Investors Being Dealt A Losing Hand, Everyday
By: Brendan Magee
Everybody knows the odds are in the casino’s favor not the gamblers. The gaming industry, though, goes to extraordinary lengths to create the illusion that the gambler has more than a reasonable chance of winning and winning big. Huge billboard ads display winners holding up huge checks. Television commercials show winners telling you how good it felt to win big. However, we know those casinos aren’t losing money, the gamblers are.
Just like the casino, the investment industry goes to great lengths and expense to create the illusion that investors aren’t playing a loser’s game. Every mutual fund company and every brokerage firm proudly promotes the huge rates of returns that their investment products generate. All you have to do to get your share is invest in their services and products.
So, what are the services these brokerage houses make available to you? One, they identify good stocks to invest in, they can tell you when’s the right time to be in or out of the stock market.
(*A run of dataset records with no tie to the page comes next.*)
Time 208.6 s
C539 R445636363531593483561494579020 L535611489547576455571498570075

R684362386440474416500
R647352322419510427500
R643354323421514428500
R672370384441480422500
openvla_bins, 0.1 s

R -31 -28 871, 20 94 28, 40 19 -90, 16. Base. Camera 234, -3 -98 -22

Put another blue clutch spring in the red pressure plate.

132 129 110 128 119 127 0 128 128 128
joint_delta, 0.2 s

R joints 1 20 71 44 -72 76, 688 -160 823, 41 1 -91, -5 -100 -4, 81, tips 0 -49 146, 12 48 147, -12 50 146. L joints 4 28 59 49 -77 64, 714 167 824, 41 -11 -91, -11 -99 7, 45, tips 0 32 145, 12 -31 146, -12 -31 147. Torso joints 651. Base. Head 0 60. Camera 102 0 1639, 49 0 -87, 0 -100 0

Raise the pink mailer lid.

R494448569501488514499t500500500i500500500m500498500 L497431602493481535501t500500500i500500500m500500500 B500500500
They can even help you to identify who the most brilliant fund managers are. Sounds like a great deal, but in actuality it’s a losing hand and the investment industry already knows it. They just hope you never find out.
In order for someone to be successful with stock picking, market timing, and track record investing, they have to have the ability to consistently, reliably predict the future. Everything that is knowable and predictable about the market has already been factored into the market and market prices. Markets change on new and unknowable information which only takes place in the future. This is the illusion the investment industry goes to great lengths to hide. That somehow, some way they have the ability to see into the future and know how things will go. You and I both know that no one can reliably and predictably predict the future. If they can, they aren’t going to do it for.
This is no secret. It's actually knowledge that has been around for a while. The 1990 Prudent Investor Law states, "Forecasting and analysis in an attempt to separate the winners from the losers is deemed wasteful."
So, when investors make investment decisions based on an analysis, a track record, or any type of recommendation they are not investing, rather they are gambling and speculating with their money. This blind spot is one of the reasons investors have historically underperformed. *Since 1991, the average stock mutual fund investor's annualized return has been 6.24% as compared to the S&P 500 which did an annualized 10.70%. In other words, investors have needlessly forfeited forty percent of the returns that have been available to them. Every day, investors and their families live with the consequences of playing a losing hand. The investment industry hopes you never find out the game they have you playing.
Now the only way to start playing a better hand is to start asking a completely different set of questions, the two most important being:
1.What is your true purpose for money?
2. How do markets actually work?
Answer those two questions and you will be playing a completely different hand!